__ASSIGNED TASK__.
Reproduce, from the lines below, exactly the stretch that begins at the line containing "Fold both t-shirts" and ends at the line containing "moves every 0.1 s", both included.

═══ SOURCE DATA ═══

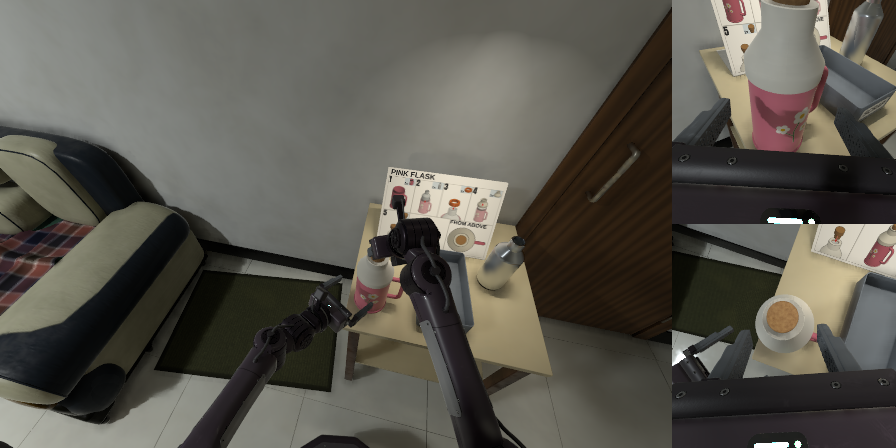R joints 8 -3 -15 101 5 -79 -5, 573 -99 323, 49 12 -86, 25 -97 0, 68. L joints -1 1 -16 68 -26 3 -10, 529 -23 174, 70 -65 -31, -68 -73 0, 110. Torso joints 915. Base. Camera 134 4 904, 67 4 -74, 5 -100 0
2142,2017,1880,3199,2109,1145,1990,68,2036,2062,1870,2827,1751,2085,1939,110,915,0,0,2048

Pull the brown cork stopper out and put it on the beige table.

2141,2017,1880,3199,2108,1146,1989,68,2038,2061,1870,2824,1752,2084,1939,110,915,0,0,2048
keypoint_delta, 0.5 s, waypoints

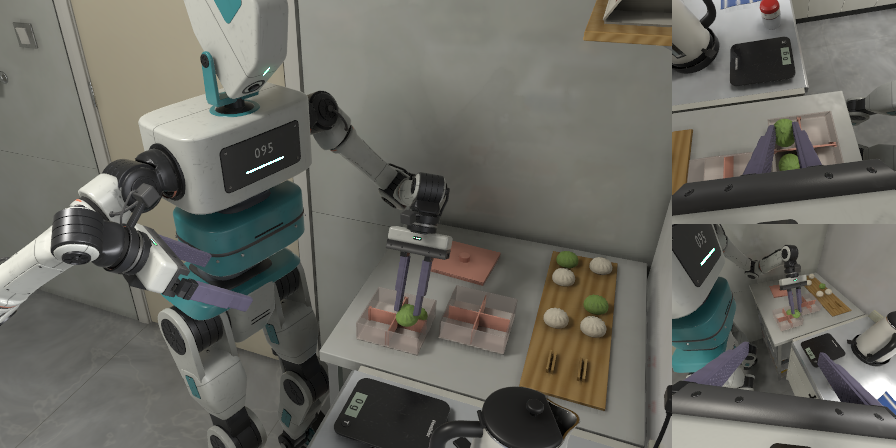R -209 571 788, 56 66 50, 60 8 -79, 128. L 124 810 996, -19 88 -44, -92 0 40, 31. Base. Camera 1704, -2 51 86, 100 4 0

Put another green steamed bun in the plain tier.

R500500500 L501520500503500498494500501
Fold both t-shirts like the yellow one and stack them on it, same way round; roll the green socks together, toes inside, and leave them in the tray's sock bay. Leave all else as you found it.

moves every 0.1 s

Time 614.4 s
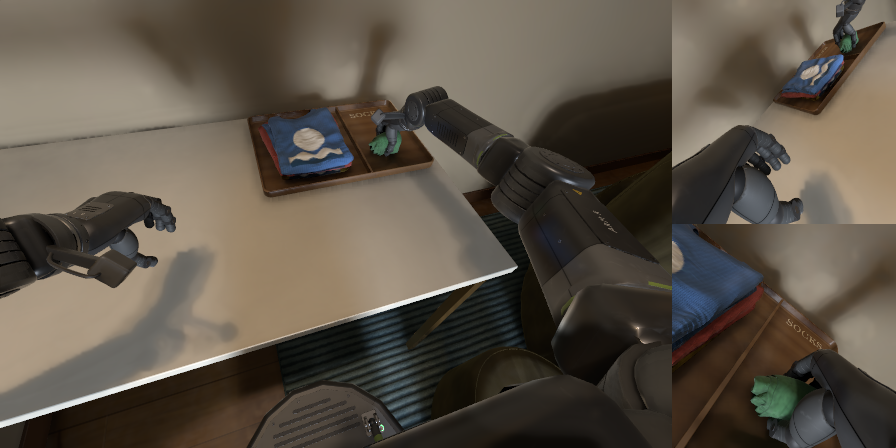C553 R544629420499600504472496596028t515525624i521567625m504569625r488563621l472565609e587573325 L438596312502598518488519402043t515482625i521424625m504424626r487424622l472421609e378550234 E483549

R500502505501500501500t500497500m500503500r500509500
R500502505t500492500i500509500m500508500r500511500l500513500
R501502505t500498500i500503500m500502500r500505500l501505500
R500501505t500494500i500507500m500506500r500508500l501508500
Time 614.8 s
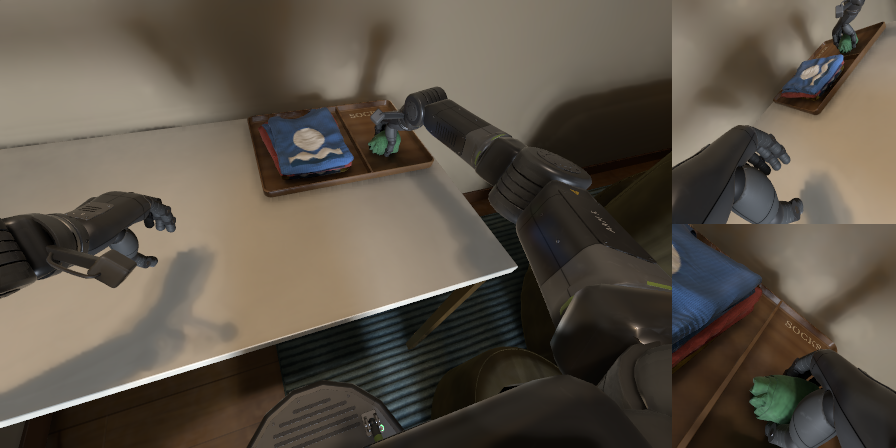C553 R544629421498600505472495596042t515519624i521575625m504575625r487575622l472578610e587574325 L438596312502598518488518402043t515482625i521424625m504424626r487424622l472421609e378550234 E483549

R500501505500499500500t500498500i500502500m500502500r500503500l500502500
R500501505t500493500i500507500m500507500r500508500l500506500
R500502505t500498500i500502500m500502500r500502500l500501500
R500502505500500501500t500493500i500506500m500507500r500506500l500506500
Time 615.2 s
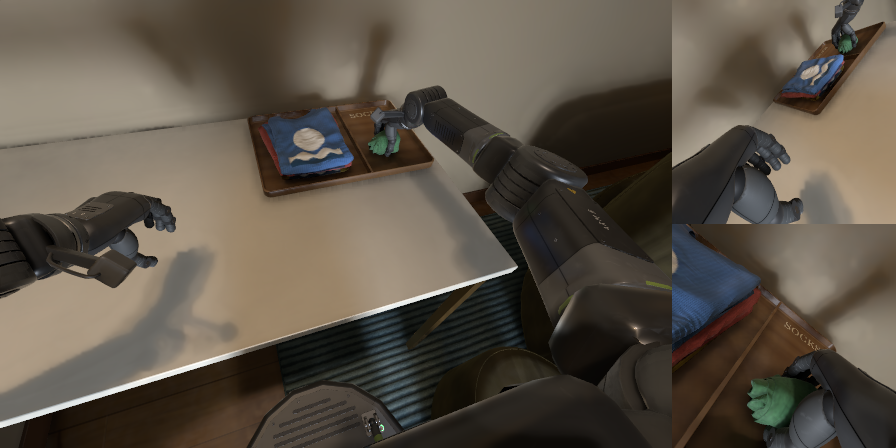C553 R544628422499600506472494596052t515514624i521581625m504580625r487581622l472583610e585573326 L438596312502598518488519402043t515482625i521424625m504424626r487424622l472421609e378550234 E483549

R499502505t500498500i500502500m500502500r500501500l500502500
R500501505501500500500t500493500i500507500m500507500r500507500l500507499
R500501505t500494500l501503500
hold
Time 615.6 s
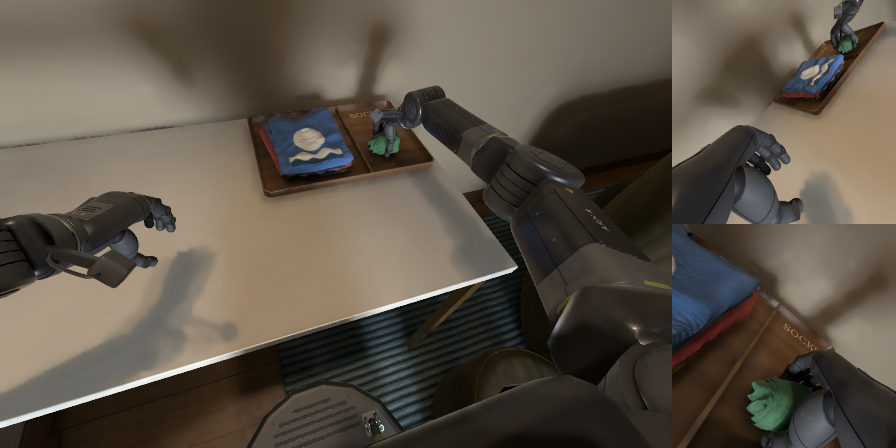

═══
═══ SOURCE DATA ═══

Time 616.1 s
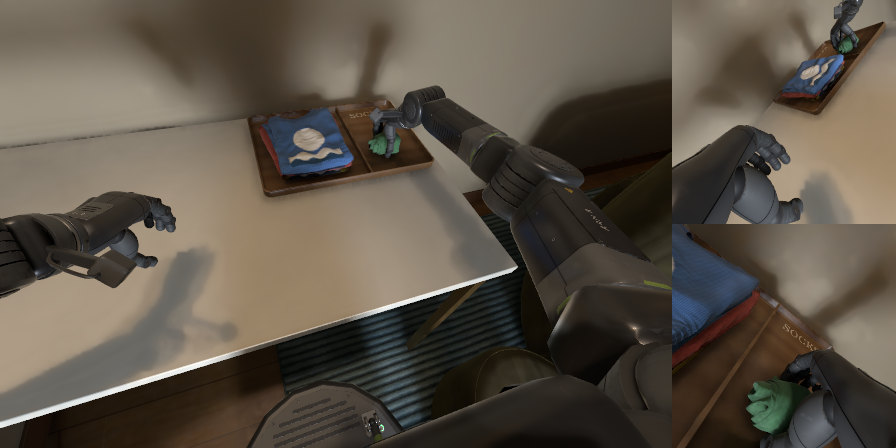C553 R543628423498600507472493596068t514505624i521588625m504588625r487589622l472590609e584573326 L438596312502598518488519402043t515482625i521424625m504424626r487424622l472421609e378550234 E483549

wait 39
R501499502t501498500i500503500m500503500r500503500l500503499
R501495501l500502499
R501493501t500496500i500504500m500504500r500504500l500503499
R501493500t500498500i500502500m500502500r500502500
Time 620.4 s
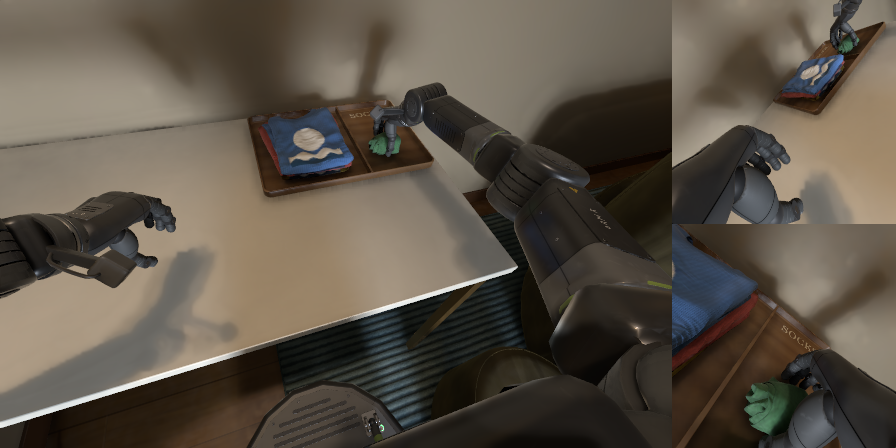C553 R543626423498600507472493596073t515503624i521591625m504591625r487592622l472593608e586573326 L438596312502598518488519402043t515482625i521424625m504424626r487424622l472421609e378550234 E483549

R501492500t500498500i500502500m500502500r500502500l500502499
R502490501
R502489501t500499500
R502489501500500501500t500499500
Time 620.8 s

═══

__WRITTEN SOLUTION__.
Fold both t-shirts like the yellow one and stack them on it, same way round; roll the green socks together, toes inside, and leave them in the tray's sock bay. Leave all else as you found it.

moves every 0.1 s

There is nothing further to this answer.